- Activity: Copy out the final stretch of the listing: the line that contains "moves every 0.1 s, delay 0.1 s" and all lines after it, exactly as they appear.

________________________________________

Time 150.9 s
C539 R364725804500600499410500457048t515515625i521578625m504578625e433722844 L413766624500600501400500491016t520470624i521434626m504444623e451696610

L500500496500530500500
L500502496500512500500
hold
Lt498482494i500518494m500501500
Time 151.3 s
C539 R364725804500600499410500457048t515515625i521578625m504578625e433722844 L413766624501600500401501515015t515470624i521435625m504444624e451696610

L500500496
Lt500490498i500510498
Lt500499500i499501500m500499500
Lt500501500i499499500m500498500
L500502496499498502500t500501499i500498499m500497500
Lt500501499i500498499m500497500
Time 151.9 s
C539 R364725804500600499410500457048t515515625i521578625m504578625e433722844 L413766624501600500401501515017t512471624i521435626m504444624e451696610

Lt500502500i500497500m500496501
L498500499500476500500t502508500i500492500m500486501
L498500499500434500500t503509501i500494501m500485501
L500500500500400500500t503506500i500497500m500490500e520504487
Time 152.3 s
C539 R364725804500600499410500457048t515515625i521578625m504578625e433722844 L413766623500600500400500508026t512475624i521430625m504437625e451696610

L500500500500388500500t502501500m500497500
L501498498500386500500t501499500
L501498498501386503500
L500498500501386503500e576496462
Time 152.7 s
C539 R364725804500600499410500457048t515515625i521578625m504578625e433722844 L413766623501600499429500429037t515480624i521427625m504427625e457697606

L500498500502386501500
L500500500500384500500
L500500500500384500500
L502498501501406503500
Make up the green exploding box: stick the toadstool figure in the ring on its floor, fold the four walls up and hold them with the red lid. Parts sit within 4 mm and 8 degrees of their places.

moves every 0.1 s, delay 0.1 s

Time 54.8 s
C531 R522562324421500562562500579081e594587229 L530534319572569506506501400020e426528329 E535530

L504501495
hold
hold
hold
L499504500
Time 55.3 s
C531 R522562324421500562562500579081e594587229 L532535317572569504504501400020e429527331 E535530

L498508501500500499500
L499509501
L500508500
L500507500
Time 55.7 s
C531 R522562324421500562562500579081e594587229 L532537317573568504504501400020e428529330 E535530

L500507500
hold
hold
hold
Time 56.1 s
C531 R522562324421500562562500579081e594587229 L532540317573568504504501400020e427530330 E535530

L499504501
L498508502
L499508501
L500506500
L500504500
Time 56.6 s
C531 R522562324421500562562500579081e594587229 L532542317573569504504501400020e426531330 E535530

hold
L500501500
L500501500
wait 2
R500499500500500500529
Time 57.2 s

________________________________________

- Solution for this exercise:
moves every 0.1 s, delay 0.1 s

Time 54.8 s
C531 R522562324421500562562500579081e594587229 L530534319572569506506501400020e426528329 E535530

L504501495
hold
hold
hold
L499504500
Time 55.3 s
C531 R522562324421500562562500579081e594587229 L532535317572569504504501400020e429527331 E535530

L498508501500500499500
L499509501
L500508500
L500507500
Time 55.7 s
C531 R522562324421500562562500579081e594587229 L532537317573568504504501400020e428529330 E535530

L500507500
hold
hold
hold
Time 56.1 s
C531 R522562324421500562562500579081e594587229 L532540317573568504504501400020e427530330 E535530

L499504501
L498508502
L499508501
L500506500
L500504500
Time 56.6 s
C531 R522562324421500562562500579081e594587229 L532542317573569504504501400020e426531330 E535530

hold
L500501500
L500501500
wait 2
R500499500500500500529
Time 57.2 s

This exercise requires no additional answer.